Hacker News new | past | comments | ask | show | jobs | submit login

Malthus introduced exponential growth rates, but not equilibria; he assumed a runaway growth would lead to collapse. Logistic functions, which describe equilibrium-finding, were introduced by Pierre Verhulst.

http://en.wikipedia.org/wiki/Pierre_Fran%C3%A7ois_Verhulst

John von Neumann and John Nash deserve some credit for founding game theory; in particular the strategies described are minimax strategies, introduced by von Neumann.

http://en.wikipedia.org/wiki/Minimax




I agree that these aren't Malthusian, and some aren't even true. The ones that are true seem to exemplify incentives and constraints. When you have an incentive to do more, you do more until either the incentive (marginal_benefit - marginal_cost) or your ability to do a little more fades to zero. When the incentives or constraints change, the behavior adapts accordingly. A Malthusian collapse is a special case that is not relevant to most situations of incentives and constraints.


But the reason that Malthus' doom-mongering hasn't come to pass is because he failed to consider that there was sufficient incentive for people to find alternatives, such that they could skirt the constraints.

Malthus said that the carrying capacity of Earth is limited to X because of finite arable land (and so on). But then humans came up with irrigation, and crop rotation, and terracing, and selective breeding, and fertilizers and insecticides, and powered machinery, etc., all of which allowed the Earth to provide for ever-increasing numbers of people.

Malthus saw humanity as limited to subsistence dirt farming, but the people saw the ability to prosper, have large families, etc., as sufficient incentive to invent alternatives. The incentives didn't change, and the constraints only changed so far as did the body of human knowledge.


> But the reason that Malthus' doom-mongering hasn't come to pass is because he failed to consider that there was sufficient incentive for people to find alternatives, such that they could skirt the constraints.

No, his doom-mongering was wrong because the alternative to collapse he laid out as improbable - 'moral restraint' - turned out to actually happen, leading to the very strange phenomenon known as the 'demographic transition'. Which we still don't understand why it happened, how long it will last, or where it will break down and how, so I don't blame Malthus.

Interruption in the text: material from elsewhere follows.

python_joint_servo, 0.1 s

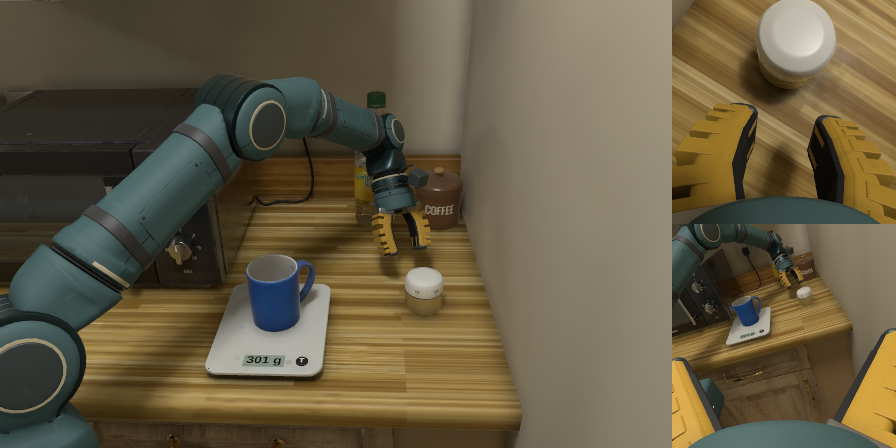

I do blame Internet commenters facilely writing off Malthus as falsified by technology. Go actually read his essays! No, some geometric improvements in irrigation and fertilizers do not disprove him. Agriculture is not expanding exponentially: what happened was the population stopped growing as fast as it could. That is all.


the population stopped growing as fast as it could. That is all.

No. Population growth has slowed, but not stopped.

Of the 7 Billion people alive today, how many of them are not better off than virtually anyone of Malthus' day 200 years ago? How many people have no access to antibiotics, running water, and a wealth of conveniences that they take for granted? Yes, there are many people that don't have these advantages. But today, much of the world is better off than virtually anyone from 2 centuries past.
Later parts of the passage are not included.